ANDSM automatically generates nonlinear dynamical models from input-state-output training data into a state-space format


The generated models are guaranteed passive and optionally incrementally stable. The passivity property ensures that the models do not generate numerical energy, hence, suited for modeling nonlinear circuit networks (including active and passive), arterial (cardiovascular) networks, and potentially all systems that can be represented as circuits or bond graphs.


The underlying algorithm is a convex optimization program constrained by specially forged sum-of-squares (of-polynomials) constraints. These constraints theoretically guarantee that all feasible solutions within the set preserve desired system properties, such as passivity and incremental stability. Solving such an optimization problem essentially looks for a model whose parameters minimize against the training data, while at the same time every candidate models along the search path possess the system properties of interest.

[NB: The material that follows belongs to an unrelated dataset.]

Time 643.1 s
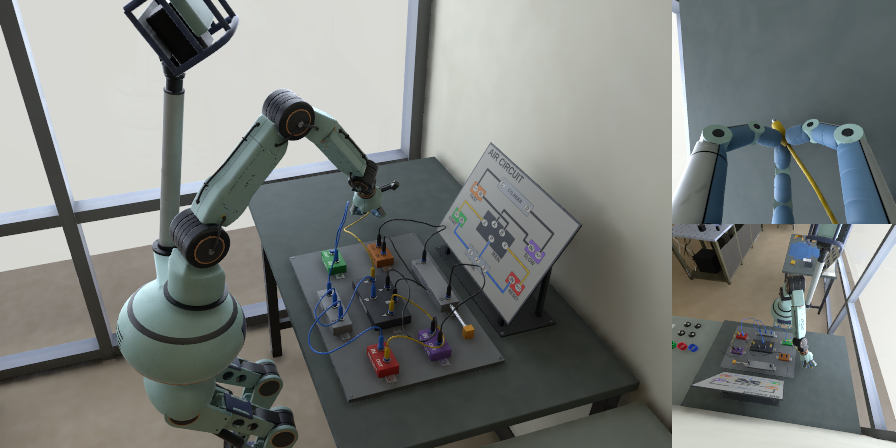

Details and theories can be referred to here.

Installation and Dependencies

ANDSM utilizes YALMIP to transform SOS optimization problems into semidefinite progromming (SDP) problems. The resulting SDP problems are then resolved by MOSEK. The instructions of installing YALMIP, MOSEK, and ANDSM are described here.


The basic logic of using ANDSM is

  1. Prepare the training and the validation data sets

  2. Create a ANDSM object with the training and the validation sets

andsm = Andsm(training_data, validation_data);
  1. Train a set of models using different parameters
deg_e = 1;
deg_f = 1;
deg_h = 1;
deg_v = 2;

kappa = [1e-4, 1e-3, 1e-2, 1e-1, 1e0, 1e1, 1e2];
lambda = [1e-7, 1e-6, 1e-5, 1e-4, 1e-3, 1e-2, 1e-1];

andsm.train([deg_e, deg_f, deg_h, deg_v], kappa, lambda);
  1. Take the best model with the lowest errors
[model, err, ind] = andsm.get_best_model
  1. Visulize the model performance by simulating it
t = validation_data.t{1};
u = validation_data.u{1};
y = validation_data.y{1};
x0 = [0;0;0];
tol = 'regular';

[tt, uu, xx, yy] = Andsm.sim(model, t, u, x0, tol);
  1. When satisfied with the accuracy, export the model in SimScape (Simulink) or Verilog-A formats
andsm.export('+drc2/drc2_model', 'simscape', 'i', option);
andsm.export('va/drc2_model_v', 'veriloga', 'v', option);
  1. Now, the generated model is ready for system-level integrations by interconnecting with other models.

For runnable demos, please refer the file for more detailed examples.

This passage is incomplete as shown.